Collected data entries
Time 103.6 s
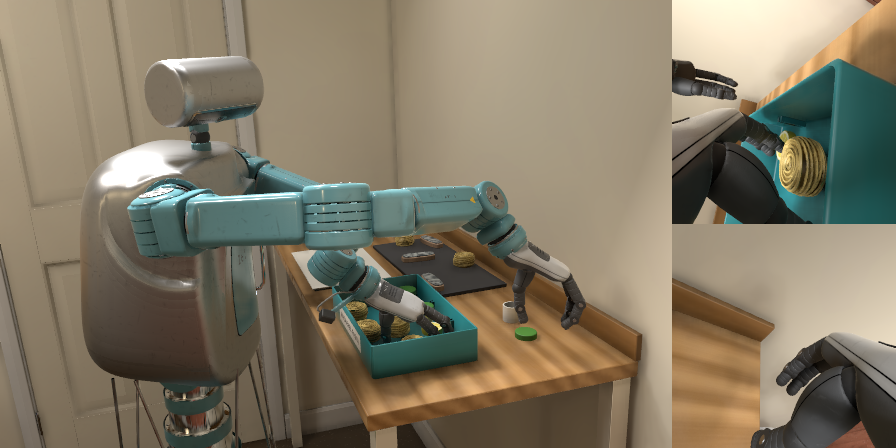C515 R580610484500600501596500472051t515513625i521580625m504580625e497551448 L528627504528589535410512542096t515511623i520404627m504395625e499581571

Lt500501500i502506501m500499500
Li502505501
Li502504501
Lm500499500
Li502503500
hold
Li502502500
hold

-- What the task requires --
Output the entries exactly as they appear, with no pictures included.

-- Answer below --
Time 103.6 s
C515 R580610484500600501596500472051t515513625i521580625m504580625e497551448 L528627504528589535410512542096t515511623i520404627m504395625e499581571

Lt500501500i502506501m500499500
Li502505501
Li502504501
Lm500499500
Li502503500
hold
Li502502500
hold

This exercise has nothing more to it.